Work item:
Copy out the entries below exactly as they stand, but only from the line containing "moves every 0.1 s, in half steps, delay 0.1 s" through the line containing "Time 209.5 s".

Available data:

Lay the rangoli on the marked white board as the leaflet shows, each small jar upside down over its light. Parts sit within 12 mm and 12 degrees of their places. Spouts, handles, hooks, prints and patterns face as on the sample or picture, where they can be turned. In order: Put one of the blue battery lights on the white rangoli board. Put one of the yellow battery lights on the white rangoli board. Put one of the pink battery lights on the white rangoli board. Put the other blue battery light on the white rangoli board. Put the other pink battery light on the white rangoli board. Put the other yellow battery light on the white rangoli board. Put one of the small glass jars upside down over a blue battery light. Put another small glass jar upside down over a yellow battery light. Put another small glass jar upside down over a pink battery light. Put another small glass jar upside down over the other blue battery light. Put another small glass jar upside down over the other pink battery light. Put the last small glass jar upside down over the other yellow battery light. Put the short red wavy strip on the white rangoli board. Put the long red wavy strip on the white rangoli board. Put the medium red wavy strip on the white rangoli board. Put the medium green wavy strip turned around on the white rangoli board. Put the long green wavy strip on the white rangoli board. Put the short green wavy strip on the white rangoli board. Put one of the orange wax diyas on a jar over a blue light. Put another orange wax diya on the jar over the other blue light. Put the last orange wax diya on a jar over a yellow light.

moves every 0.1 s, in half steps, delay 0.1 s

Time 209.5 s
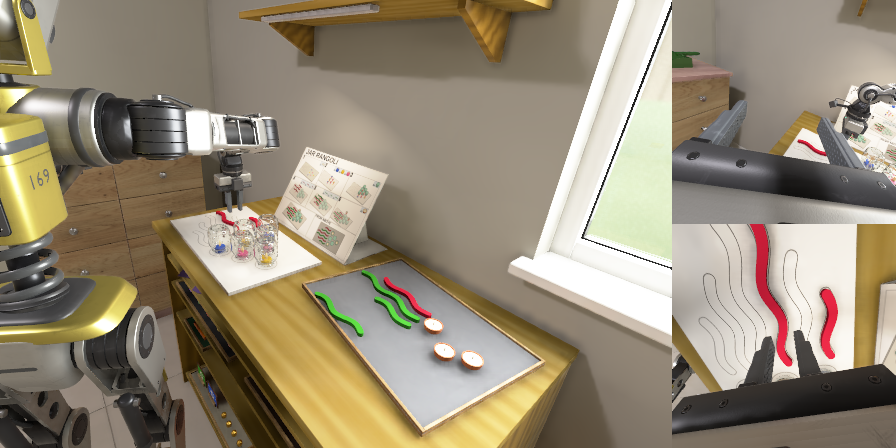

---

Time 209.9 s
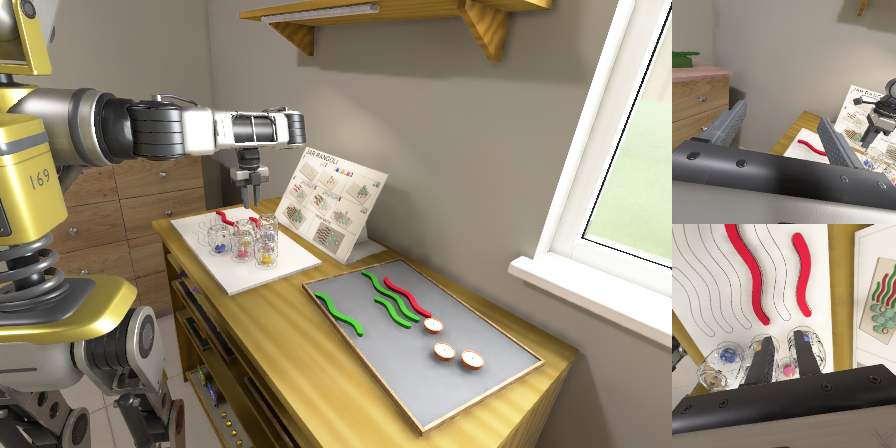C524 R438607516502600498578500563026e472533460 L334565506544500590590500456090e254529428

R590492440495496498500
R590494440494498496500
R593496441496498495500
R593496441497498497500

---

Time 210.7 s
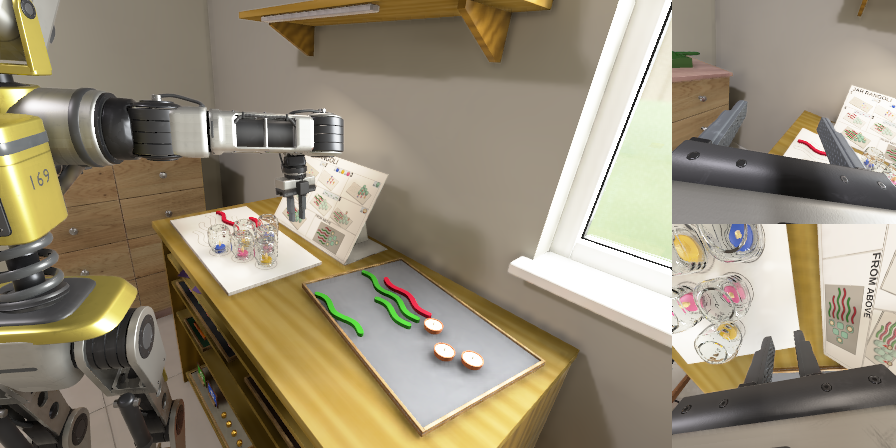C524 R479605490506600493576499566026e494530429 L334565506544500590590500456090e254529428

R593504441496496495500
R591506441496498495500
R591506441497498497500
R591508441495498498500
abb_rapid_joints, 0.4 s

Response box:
moves every 0.1 s, in half steps, delay 0.1 s

Time 209.5 s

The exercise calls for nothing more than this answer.